Now let’s build the linear model. Remember that the formula for the linear model included this term: $\beta_{1}x$. In this case, since we only have one sample, we don’t have any value to multiply our value to, so we multiply it by 1. If we wanted to correlate two variables, for instance concentration with age, we would substitute the 1 with a continuous variable, i.e. age, but in this case we correlate all sample values with 1. Since we still want to compare our value to 0, we subtract the reference value from our sample values like we did before for the t.test()

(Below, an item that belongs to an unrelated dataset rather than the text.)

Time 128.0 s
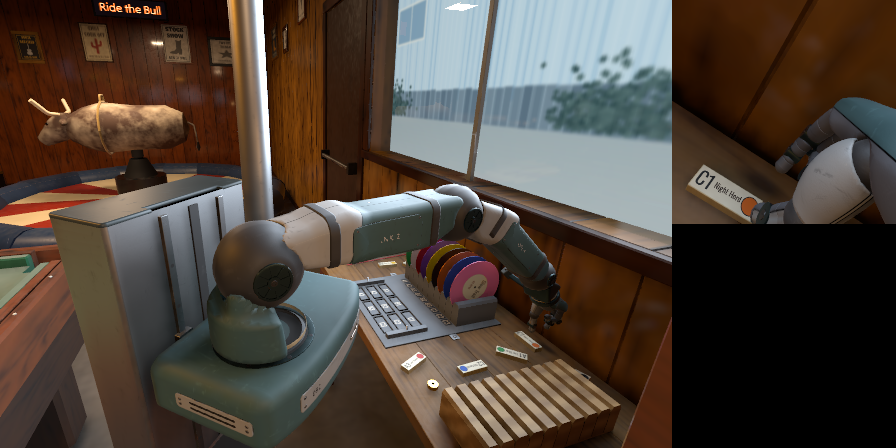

. Let’s build the linear model.
ost_model <- lm((concentration - ref_concentration) ~ 1)
summary(ost_model)
Call:
lm(formula = (concentration - ref_concentration) ~ 1)
Residuals:
Min 1Q Median 3Q Max
-3.4809 -0.8653 0.0617 0.8742 1.6593
Coefficients:
Estimate Std. Error t value Pr(>|t|)
(Intercept) 0.3551 0.2113 1.681 0.104
Residual standard error: 1.157 on 29 degrees of freedom
Again, we find the same $t$- and $p$-value as when we ran the t.test()
! How exciting is that! We now have three ways to obtain the same values. Later I’ll go into what the Residuals
, Estimate
and Std. Error
mean when running comparing group means with a linear model.
Now we’ll apply the same logic we used for the One-Sample T-test to show how an Two-Sample T-test is in essence a linear model. First we’ll look at the formula again, then the implementation using the t.test()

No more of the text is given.